圧倒的な強さを見せたのが「世界の工場」中国。2011年の英国・ロンドン大会に初出場し、前回のアブダビ大会で15個の金メダルを獲得。今回も16個の金で大会2連覇を果たした。
中国は、多額の資金を投入して技能競技国家研究センターを設置するなど国家の威信をかけて国際大会に臨んでいる。今回も全56職種にエントリーした。「CNC旋盤」や「CNCフライス盤」、「電子機器組み立て」など、かつて日本がお家芸としていたモノづくり職種でメダルを量産した。

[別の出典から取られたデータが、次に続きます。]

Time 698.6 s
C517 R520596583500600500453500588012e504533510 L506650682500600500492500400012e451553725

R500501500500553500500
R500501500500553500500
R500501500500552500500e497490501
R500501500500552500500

中国躍進のモデルは韓国だ。韓国はカザン大会では金メダル7個にとどまったが、優勝19回を誇り、13年大会まで5大会連続で金メダル数トップを保持した。政府が技能五輪国際大会のメダリストに数百万円の賞金と勲褒章を授与。事実上の兵役免除や大企業への就職斡旋(あっせん)を行い、退職するまで奨励金を支給する。民間企業が選手を育成し、手弁当で競技に参加する日本では考えられない仕組みだ。

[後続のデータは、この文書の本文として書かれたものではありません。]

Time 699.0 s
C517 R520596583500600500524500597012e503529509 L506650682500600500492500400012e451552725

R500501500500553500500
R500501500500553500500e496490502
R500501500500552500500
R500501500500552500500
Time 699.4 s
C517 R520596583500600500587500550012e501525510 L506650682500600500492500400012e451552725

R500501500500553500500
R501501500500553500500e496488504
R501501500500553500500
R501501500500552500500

次回21年大会は中国・上海で開催される。習近平国家主席はカザン大会の閉会式にビデオメッセージを送ったが、初の自国開催でメダル独占を狙っているのは間違いないだろう。
今回の開催国、ロシアの躍進にも驚く。金メダル獲得数は前回の倍以上の14個と中国に次ぐ。開会式にはメドベージェフ首相が、閉会式にはプーチン大統領が出席。技能五輪を重要視していることを世界に示した。

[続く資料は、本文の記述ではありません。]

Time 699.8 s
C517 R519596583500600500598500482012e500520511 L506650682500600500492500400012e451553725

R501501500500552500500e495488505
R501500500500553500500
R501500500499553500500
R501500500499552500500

23年大会の開催地に立候補していた愛知県はフランス・リヨンに敗れたが、再度の立候補を表明。厚生労働省は20年度予算概算要求に選手強化のパッケージを盛り込んだ。政府が成長戦略として生産性向上や人材育成を掲げるならば、スポーツの五輪と同様、国家プロジェクトとして取り組むべきだろう。